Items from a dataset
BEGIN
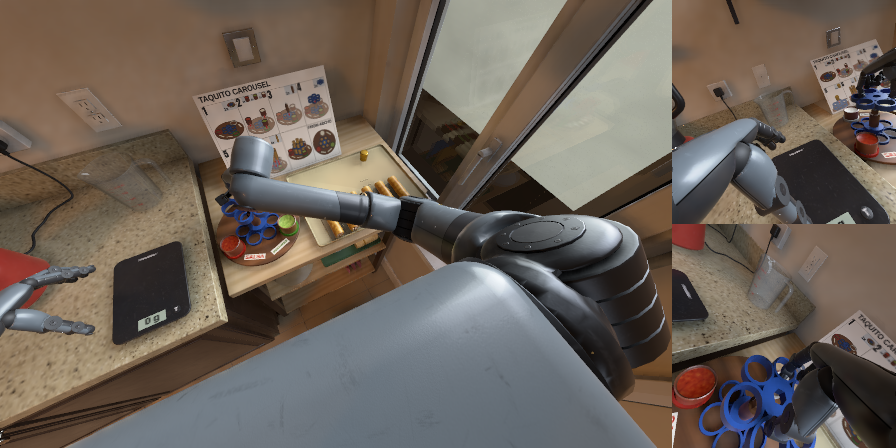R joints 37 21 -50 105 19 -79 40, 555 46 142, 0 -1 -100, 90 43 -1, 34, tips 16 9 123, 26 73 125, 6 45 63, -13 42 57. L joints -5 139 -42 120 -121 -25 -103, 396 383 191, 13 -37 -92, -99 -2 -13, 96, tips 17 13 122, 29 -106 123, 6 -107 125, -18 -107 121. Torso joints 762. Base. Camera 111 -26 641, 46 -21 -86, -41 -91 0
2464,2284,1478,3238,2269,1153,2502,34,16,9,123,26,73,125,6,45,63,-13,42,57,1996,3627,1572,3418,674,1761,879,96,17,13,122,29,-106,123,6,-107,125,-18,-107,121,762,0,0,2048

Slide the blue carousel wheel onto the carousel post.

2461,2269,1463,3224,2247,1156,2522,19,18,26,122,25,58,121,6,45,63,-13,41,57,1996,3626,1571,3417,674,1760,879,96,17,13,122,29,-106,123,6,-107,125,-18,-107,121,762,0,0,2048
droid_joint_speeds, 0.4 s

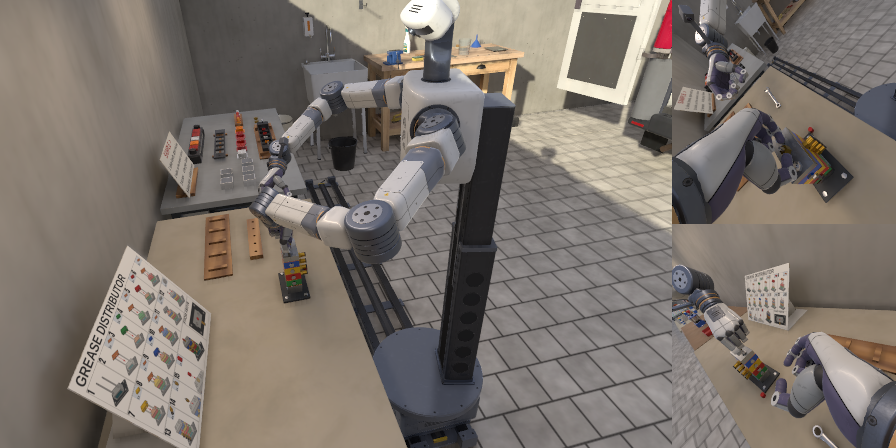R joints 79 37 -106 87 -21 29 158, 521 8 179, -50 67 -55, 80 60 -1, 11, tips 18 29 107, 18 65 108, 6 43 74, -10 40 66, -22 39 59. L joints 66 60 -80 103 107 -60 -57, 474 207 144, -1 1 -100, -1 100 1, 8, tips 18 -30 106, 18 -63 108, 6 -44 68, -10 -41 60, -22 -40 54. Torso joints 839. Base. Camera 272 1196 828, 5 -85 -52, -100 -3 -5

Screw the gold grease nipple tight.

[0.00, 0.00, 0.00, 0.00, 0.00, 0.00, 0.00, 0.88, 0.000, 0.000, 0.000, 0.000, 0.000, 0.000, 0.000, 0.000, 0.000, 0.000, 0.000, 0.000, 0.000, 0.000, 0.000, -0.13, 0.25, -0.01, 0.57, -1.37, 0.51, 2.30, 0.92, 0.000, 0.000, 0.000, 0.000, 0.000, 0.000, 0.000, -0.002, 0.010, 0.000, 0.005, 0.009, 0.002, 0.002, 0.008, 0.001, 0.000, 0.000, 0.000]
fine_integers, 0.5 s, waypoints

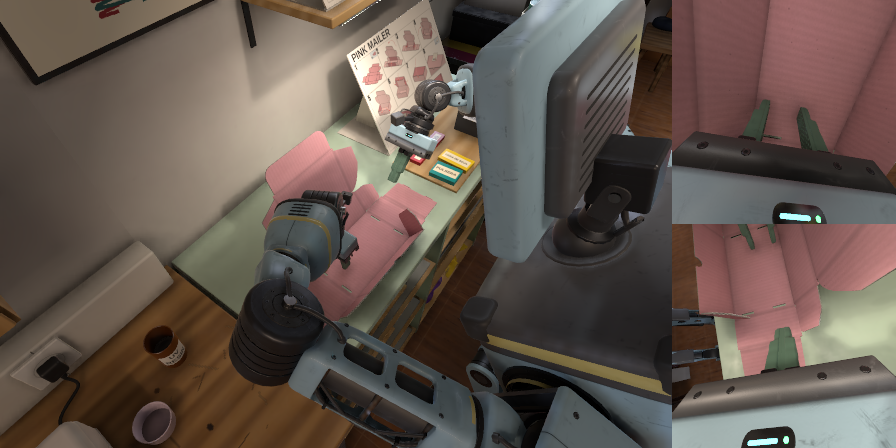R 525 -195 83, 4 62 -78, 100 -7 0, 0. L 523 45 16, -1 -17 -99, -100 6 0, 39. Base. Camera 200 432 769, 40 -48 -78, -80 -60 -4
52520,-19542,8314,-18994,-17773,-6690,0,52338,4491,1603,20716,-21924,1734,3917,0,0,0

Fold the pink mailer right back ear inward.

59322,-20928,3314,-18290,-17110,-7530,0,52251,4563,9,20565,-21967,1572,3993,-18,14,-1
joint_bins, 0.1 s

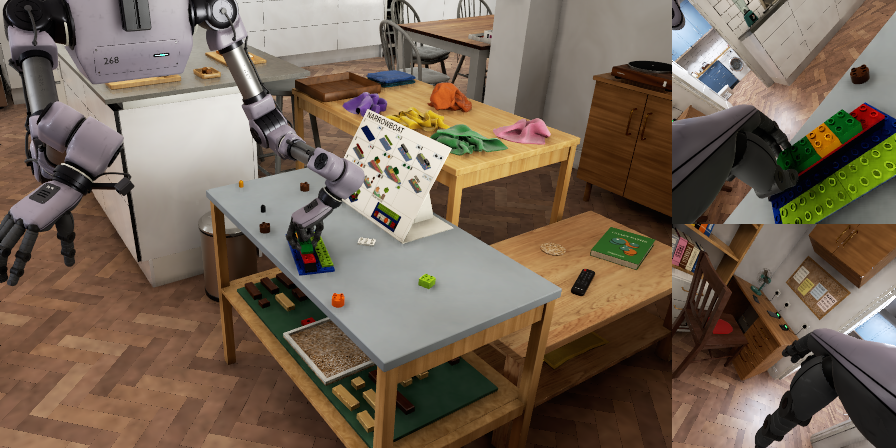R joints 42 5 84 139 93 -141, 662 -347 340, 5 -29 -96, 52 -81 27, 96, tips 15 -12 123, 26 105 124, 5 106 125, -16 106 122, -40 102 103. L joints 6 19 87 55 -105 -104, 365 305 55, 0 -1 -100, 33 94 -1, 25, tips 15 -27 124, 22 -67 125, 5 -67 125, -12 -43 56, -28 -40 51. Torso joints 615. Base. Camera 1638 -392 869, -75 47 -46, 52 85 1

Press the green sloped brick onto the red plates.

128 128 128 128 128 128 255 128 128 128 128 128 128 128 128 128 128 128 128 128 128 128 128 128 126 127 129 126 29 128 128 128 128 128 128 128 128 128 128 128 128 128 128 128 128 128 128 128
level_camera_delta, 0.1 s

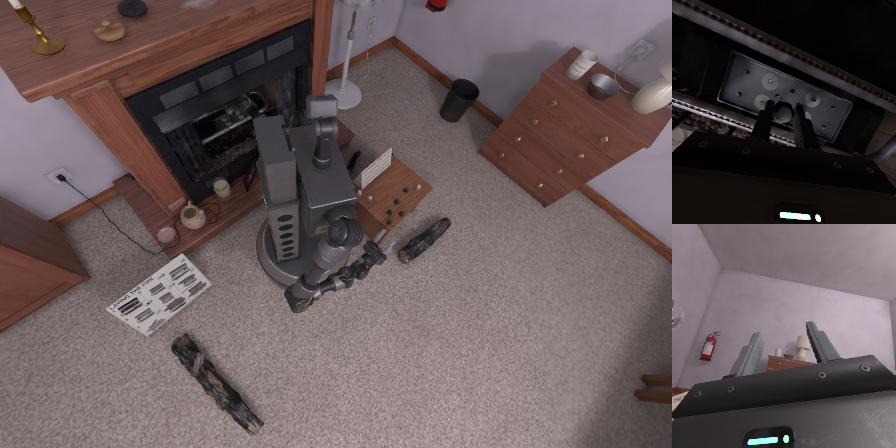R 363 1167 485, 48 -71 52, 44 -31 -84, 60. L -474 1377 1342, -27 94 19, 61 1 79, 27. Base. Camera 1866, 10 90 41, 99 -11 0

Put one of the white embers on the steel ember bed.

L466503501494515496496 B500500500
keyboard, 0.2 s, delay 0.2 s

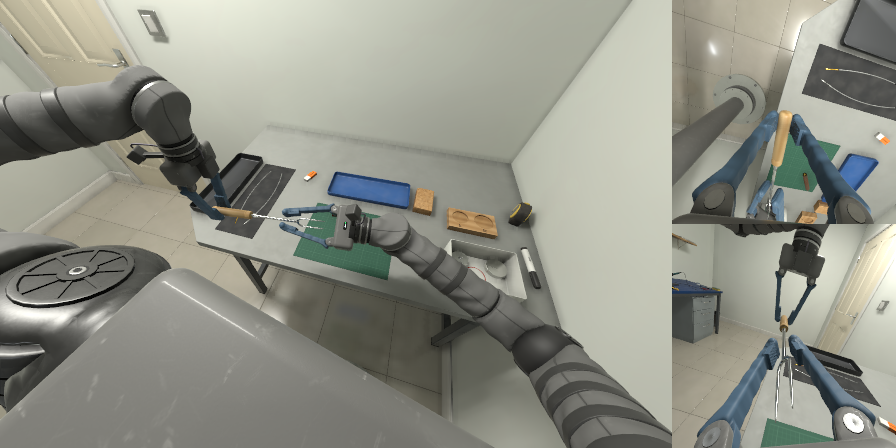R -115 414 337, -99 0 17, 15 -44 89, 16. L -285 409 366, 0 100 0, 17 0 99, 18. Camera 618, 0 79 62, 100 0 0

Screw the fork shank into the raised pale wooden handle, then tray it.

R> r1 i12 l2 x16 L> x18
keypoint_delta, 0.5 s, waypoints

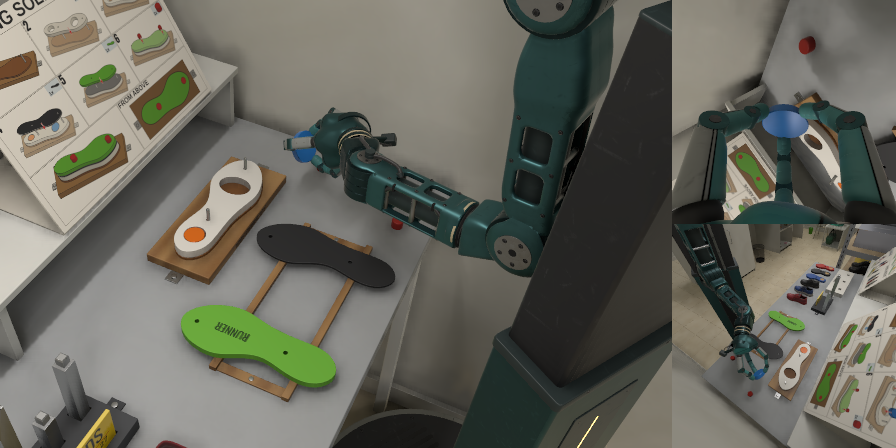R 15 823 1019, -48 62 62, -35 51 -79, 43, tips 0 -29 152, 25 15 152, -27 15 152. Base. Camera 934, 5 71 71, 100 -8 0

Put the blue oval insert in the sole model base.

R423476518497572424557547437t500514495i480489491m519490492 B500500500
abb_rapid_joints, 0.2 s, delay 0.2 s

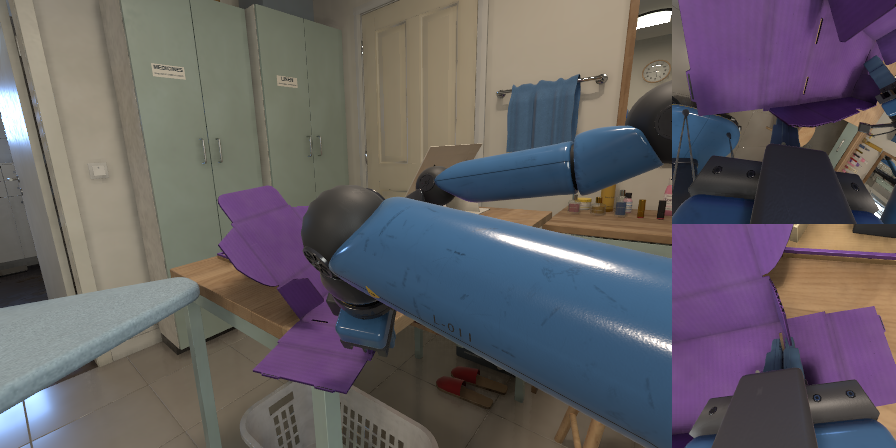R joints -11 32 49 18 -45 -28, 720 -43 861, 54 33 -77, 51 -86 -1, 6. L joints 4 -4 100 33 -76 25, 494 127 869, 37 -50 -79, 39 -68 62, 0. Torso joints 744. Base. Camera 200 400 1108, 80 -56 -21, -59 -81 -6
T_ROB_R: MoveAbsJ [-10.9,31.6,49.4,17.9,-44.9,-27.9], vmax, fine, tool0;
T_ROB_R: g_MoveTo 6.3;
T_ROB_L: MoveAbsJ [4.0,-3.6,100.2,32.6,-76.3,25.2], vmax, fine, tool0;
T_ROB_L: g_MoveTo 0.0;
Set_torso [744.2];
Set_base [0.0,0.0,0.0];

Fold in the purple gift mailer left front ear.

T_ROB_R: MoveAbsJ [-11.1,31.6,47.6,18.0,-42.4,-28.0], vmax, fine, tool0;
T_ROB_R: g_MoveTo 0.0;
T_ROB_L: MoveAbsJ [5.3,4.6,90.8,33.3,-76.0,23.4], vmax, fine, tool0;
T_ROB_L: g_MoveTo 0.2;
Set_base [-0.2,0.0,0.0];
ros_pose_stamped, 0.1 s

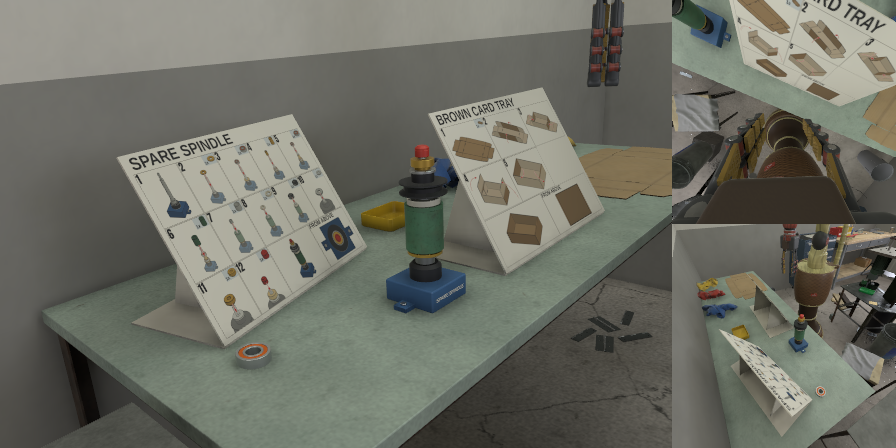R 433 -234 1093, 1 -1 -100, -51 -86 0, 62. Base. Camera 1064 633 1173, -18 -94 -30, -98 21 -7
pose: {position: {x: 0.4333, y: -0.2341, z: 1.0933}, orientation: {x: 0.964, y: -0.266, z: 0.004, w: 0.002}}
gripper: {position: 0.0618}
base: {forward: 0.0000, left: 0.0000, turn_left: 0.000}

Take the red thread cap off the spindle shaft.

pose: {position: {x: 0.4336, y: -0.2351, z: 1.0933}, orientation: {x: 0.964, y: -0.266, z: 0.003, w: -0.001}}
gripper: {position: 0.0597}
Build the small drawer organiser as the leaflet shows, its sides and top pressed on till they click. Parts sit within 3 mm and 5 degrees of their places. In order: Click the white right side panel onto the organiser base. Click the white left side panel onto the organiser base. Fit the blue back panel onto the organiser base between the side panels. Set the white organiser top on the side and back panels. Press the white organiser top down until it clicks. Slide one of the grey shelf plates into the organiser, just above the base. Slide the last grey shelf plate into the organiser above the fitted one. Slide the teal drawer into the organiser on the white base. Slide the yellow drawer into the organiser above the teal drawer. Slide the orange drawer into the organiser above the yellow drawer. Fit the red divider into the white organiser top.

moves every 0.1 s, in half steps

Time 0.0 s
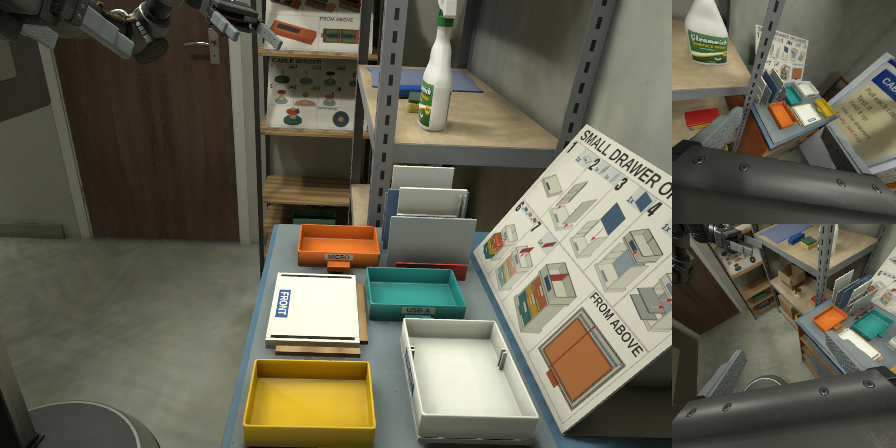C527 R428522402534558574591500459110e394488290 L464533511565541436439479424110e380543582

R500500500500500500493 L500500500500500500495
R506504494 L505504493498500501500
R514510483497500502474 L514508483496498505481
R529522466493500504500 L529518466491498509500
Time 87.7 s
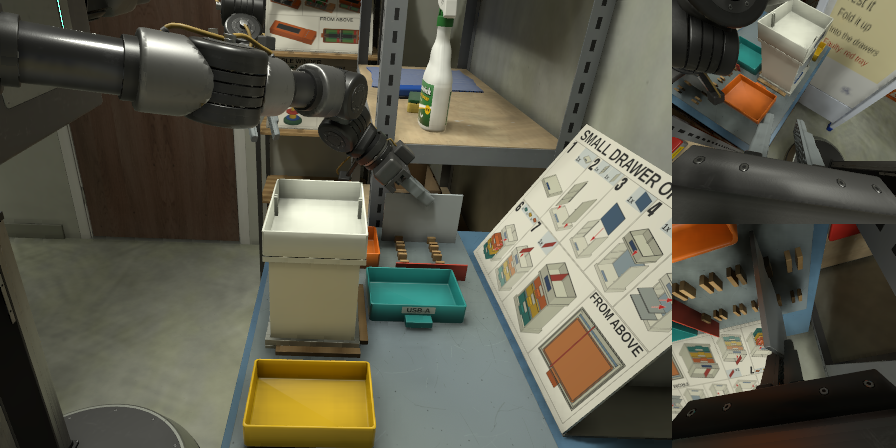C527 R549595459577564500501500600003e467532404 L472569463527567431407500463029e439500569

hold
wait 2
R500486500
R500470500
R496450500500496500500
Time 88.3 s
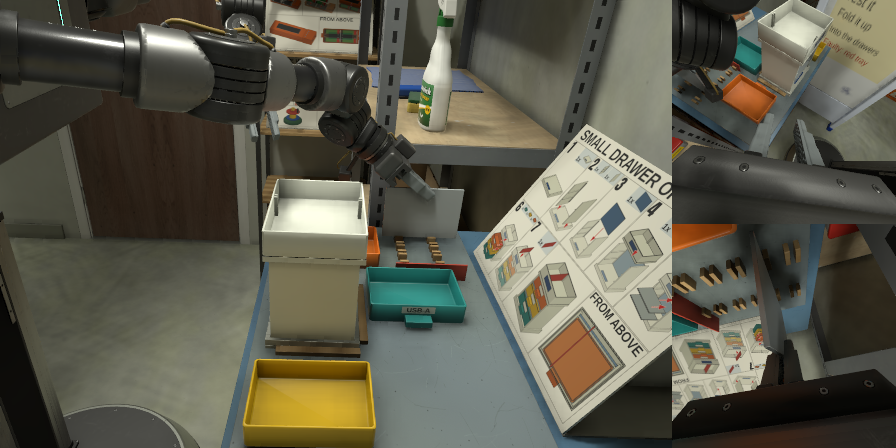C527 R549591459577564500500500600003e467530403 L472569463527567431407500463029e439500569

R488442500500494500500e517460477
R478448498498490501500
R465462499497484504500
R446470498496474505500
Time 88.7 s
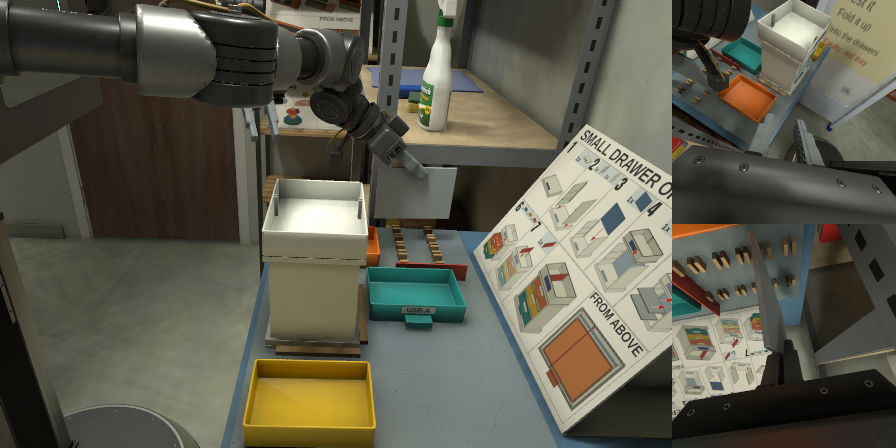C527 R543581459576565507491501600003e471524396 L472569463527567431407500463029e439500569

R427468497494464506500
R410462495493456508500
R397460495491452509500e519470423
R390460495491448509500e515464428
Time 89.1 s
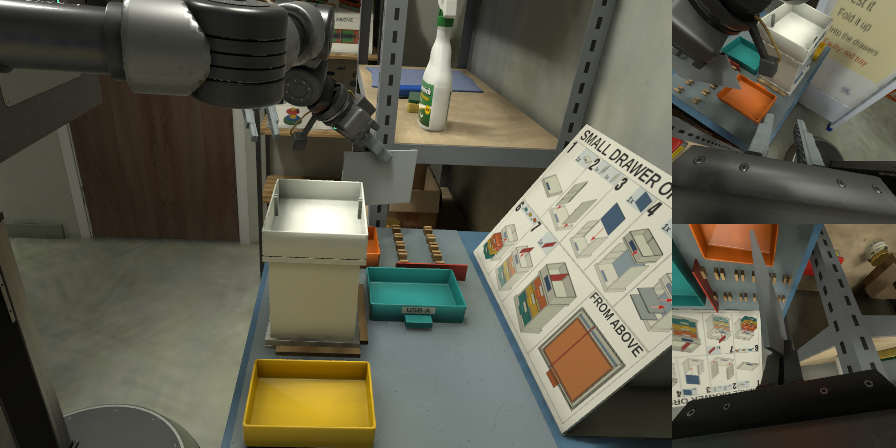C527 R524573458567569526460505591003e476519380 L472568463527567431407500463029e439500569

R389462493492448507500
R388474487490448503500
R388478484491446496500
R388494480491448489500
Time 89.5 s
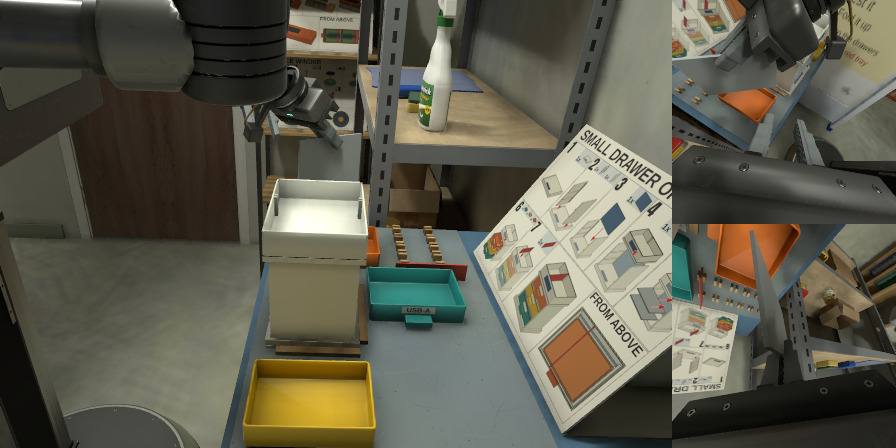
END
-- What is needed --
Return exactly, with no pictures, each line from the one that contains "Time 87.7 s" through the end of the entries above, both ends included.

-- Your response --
Time 87.7 s
C527 R549595459577564500501500600003e467532404 L472569463527567431407500463029e439500569

hold
wait 2
R500486500
R500470500
R496450500500496500500
Time 88.3 s
C527 R549591459577564500500500600003e467530403 L472569463527567431407500463029e439500569

R488442500500494500500e517460477
R478448498498490501500
R465462499497484504500
R446470498496474505500
Time 88.7 s
C527 R543581459576565507491501600003e471524396 L472569463527567431407500463029e439500569

R427468497494464506500
R410462495493456508500
R397460495491452509500e519470423
R390460495491448509500e515464428
Time 89.1 s
C527 R524573458567569526460505591003e476519380 L472568463527567431407500463029e439500569

R389462493492448507500
R388474487490448503500
R388478484491446496500
R388494480491448489500
Time 89.5 s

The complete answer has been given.